Debating Immigration (While Not Forgetting Obamacare)

The Uninvited

The Uninvited

One of the screen plays hoping to distract from Obamacare will be the upcoming and much ballyhooed ‘immigration reform,’ a joint program of Democrats (votes) and Republicans (cheap labor). This has opposition on both sides, from unions unhappy with non-member competition for jobs on the Left and from Tea Party types on the Right. But on both sides, those who want it are generally larger contributors than are those who don’t, so the plan won’t die. “Money,” as California’s Jesse Unruh famously put it, “is the mothers’ milk of politics.”

The money is needed among other things, to appeal to voters. And voters are also the taxpayers who subsidize the ever-growing number of illegal immigrants. The politicians have to walk a careful path in this. So far, they have had their cake with relatively open borders and growing subsidies while enjoying it too with lots of new voters and cheap labor plus voter apathy. But Latin America’s population is approaching twice that of the U.S. with a much lower living standard; how many of those people can the U.S. take on?

So far, the Republican House has been dragging its feet on immigration while the Democrats in the Senate are raring to go, along with some Republicans. One non-raring Senator has said that only the House is protecting American labor from these competitors for jobs. This reflects the fact that the hot issue, besides openness of borders, is handing legal residence-amnesty-to millions of presently illegal U.S. residents, tossing them onto the legal job market. And that is House Speaker Boehner’s desire, along with the Dems.

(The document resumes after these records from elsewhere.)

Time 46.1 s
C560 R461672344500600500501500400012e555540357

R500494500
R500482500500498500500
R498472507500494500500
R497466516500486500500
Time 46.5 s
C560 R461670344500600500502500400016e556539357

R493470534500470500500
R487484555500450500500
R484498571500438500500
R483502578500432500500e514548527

So the politicians want money and votes; what should the country want? American industry and its well-paid workforce have been shrinking as foreigners have become better competitors. The U.S. can’t absorb all or even any significant part of Latin America’s poor. That says, immigration must be limited. The proper subject for public debate then seems to be: What are the appropriate limits? But neither party allows that; showing that their motives are something other than the public weal.

Immigration, like an unwanted bee at a picnic, is going to hang around until something happens. America, reflecting both government policy and economics, has a degrading job market and that will continue for the foreseeable future. But it will remain much more rewarding than Latin America and will continue to attract foreign workers.

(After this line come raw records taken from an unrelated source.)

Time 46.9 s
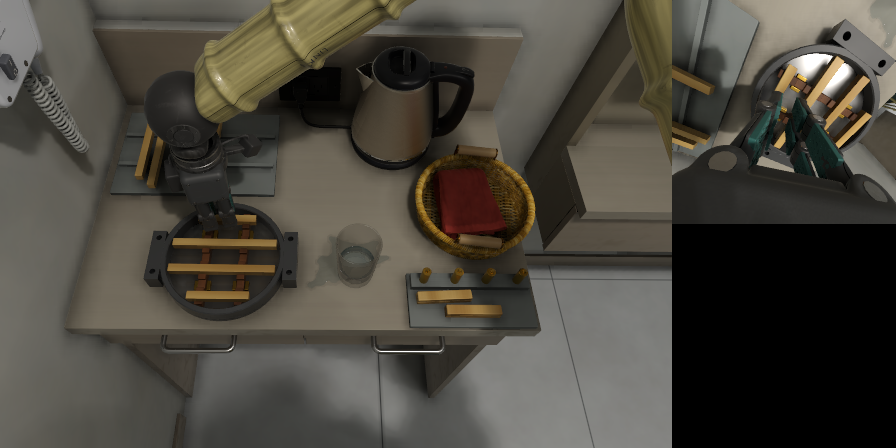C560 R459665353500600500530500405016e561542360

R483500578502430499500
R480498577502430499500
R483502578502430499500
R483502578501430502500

The American politicians are trapped between the voters watching their economic positions declining as world competition equalizes living standards on one side and their employers who have to compete in an ever more competitive world on the other.

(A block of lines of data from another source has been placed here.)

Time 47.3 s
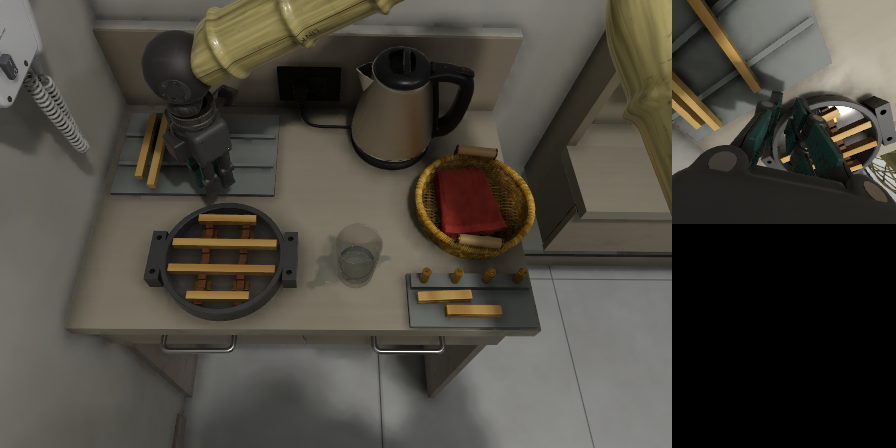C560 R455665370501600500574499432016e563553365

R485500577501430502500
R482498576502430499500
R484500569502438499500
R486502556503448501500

The Left has decided that world economics is a zero-sum game; for the poor to have more, the rich must have less; they are the new Malthusians. The Right has not made a case against this and it pervades American public policy.

 

Historical fact contradicts it; after Malthus predicted that agriculture could not keep up with human reproduction, we had the ‘green revolution’ that made the prediction silly. Our technology continues to open new opportunities and tumble old barriers and will go on doing that…so long as we support it. Electing leaders who have already given up as we have been doing, won’t get us there.

 

How many uneducated, non-English speaking workers from  alien cultures are good for America? The debate is long overdue… but we don’t want to forget Obamacare while we’re having it…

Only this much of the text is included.